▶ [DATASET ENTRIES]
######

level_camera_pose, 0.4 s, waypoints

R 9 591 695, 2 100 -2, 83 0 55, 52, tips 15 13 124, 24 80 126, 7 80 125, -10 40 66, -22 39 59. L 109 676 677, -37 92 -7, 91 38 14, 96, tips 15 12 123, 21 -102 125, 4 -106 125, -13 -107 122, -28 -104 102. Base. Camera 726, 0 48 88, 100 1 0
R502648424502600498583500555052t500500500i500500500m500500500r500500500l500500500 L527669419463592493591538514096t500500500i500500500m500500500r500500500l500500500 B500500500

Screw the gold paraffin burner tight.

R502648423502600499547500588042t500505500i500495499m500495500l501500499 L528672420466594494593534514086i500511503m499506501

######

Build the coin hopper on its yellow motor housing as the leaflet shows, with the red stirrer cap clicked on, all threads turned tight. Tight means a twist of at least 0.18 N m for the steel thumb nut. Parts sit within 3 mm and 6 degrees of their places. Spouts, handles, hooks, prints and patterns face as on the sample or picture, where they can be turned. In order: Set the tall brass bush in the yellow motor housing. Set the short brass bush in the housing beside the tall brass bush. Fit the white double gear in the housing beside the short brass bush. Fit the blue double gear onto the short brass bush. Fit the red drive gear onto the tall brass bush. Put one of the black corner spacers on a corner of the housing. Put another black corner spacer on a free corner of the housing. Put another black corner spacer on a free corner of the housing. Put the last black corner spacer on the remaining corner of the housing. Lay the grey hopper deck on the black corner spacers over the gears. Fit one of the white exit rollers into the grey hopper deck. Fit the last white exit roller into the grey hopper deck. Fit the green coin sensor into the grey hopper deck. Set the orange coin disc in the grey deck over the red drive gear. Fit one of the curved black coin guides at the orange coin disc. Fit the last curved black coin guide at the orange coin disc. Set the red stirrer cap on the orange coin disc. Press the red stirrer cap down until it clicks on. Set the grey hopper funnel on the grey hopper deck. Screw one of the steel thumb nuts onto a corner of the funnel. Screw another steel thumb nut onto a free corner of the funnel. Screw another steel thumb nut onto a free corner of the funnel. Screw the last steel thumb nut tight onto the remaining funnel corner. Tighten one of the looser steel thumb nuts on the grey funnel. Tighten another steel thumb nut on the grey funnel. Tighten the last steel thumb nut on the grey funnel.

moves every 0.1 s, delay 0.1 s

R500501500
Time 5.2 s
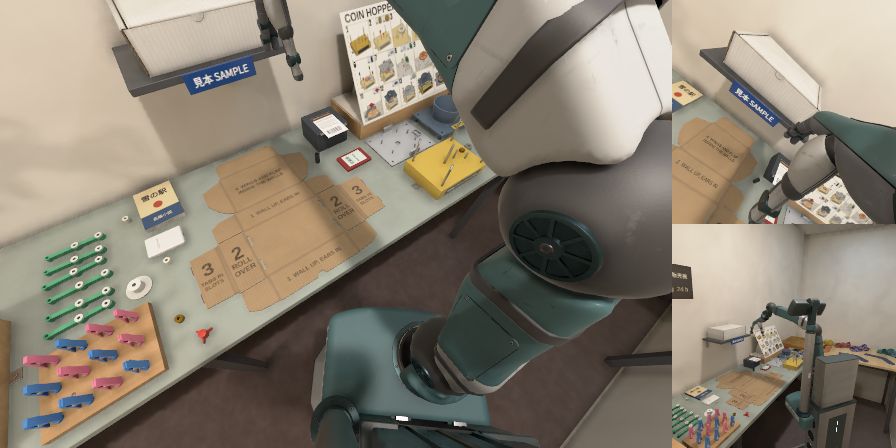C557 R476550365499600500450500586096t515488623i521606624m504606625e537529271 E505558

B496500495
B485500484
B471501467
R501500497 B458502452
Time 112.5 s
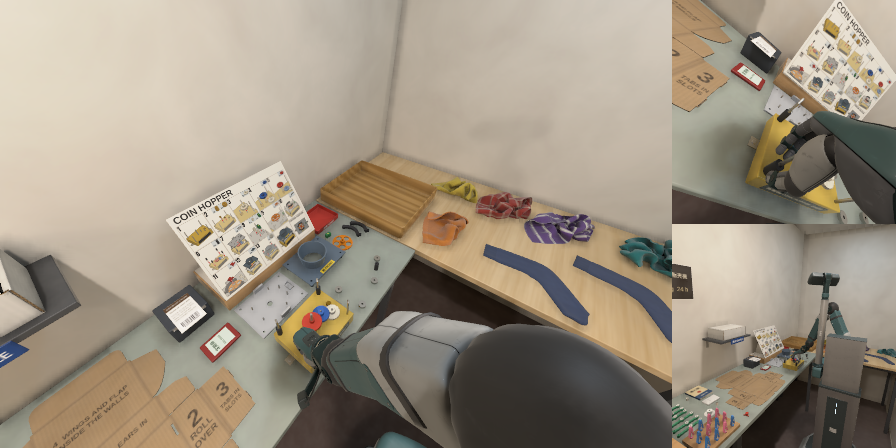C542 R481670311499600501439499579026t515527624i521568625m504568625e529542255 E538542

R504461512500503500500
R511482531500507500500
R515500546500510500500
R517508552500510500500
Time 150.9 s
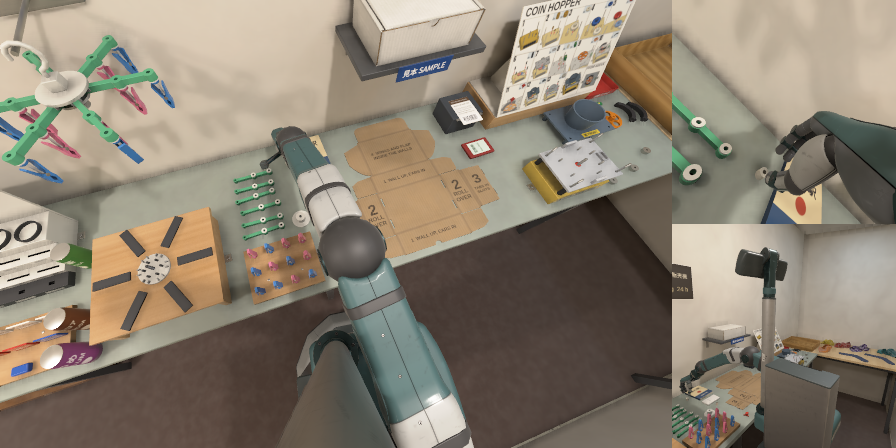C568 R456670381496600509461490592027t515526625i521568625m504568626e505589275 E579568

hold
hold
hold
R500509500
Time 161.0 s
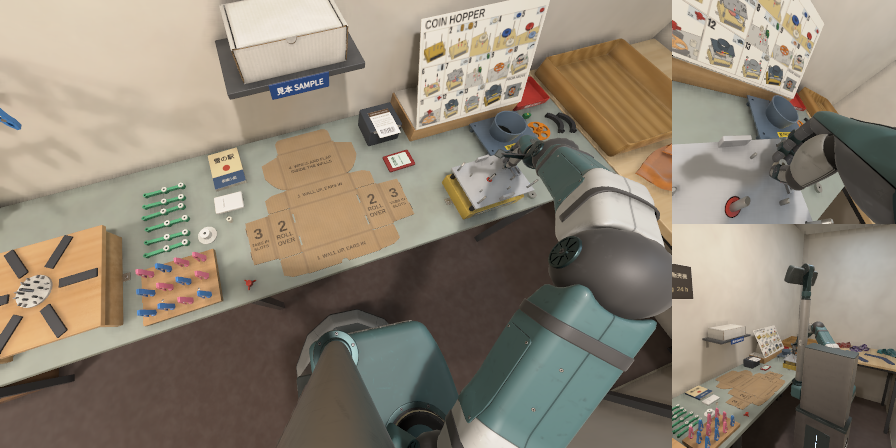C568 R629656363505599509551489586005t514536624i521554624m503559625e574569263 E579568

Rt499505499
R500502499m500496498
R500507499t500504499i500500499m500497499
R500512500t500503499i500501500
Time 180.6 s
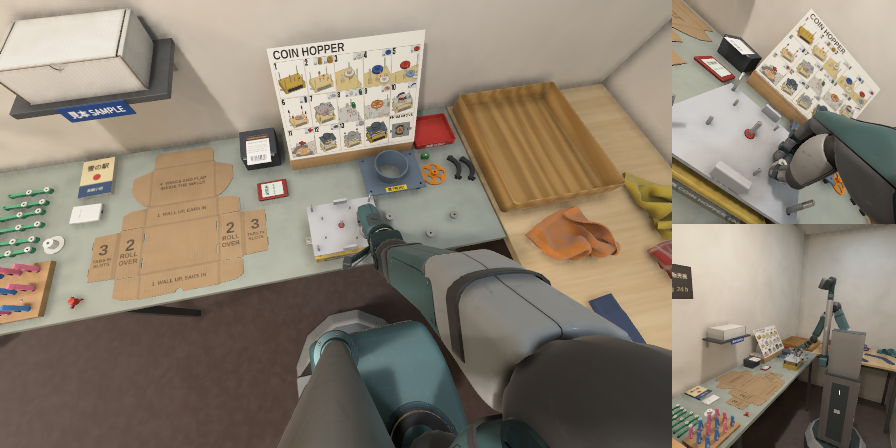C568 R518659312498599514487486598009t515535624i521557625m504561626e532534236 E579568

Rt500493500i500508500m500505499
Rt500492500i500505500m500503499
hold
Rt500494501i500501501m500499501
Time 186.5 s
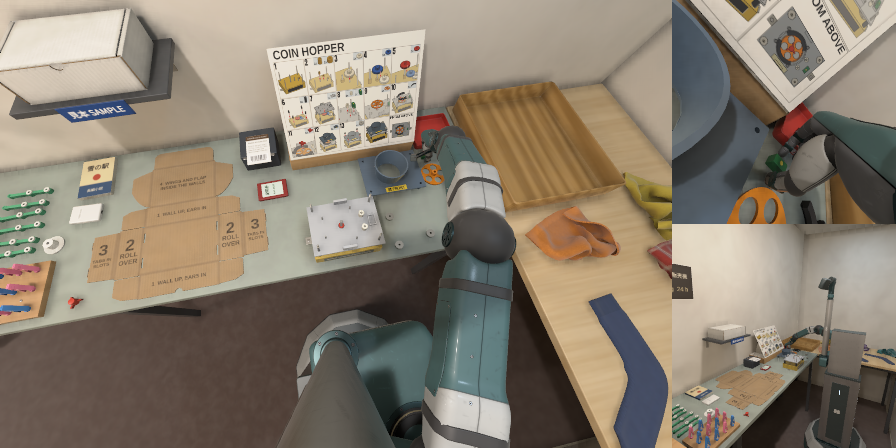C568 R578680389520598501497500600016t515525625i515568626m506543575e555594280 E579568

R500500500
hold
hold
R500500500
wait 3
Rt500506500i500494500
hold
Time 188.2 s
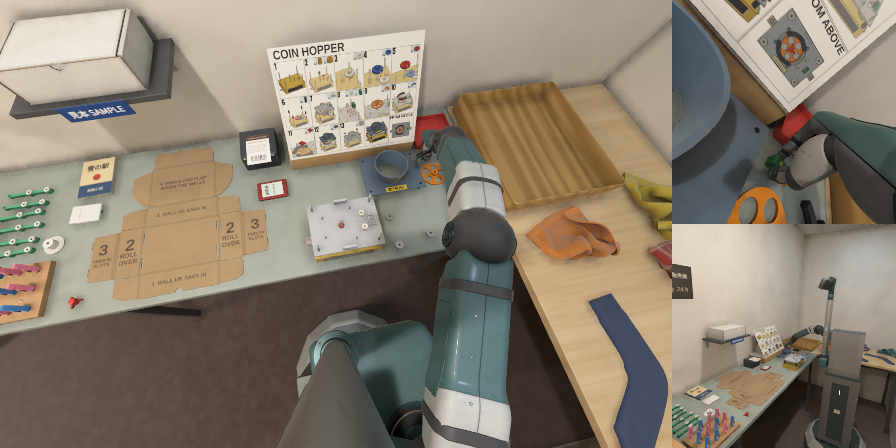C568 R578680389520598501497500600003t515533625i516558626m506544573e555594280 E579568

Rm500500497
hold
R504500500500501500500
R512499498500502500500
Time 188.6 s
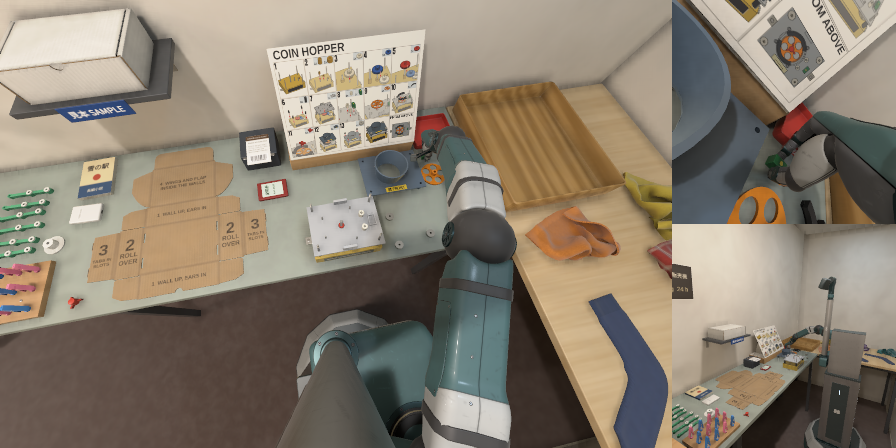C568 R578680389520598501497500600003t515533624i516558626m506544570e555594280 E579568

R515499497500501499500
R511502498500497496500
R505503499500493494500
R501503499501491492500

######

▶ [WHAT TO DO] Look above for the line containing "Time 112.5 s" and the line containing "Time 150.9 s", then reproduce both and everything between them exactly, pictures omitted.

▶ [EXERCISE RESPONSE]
Time 112.5 s
C542 R481670311499600501439499579026t515527624i521568625m504568625e529542255 E538542

R504461512500503500500
R511482531500507500500
R515500546500510500500
R517508552500510500500
Time 150.9 s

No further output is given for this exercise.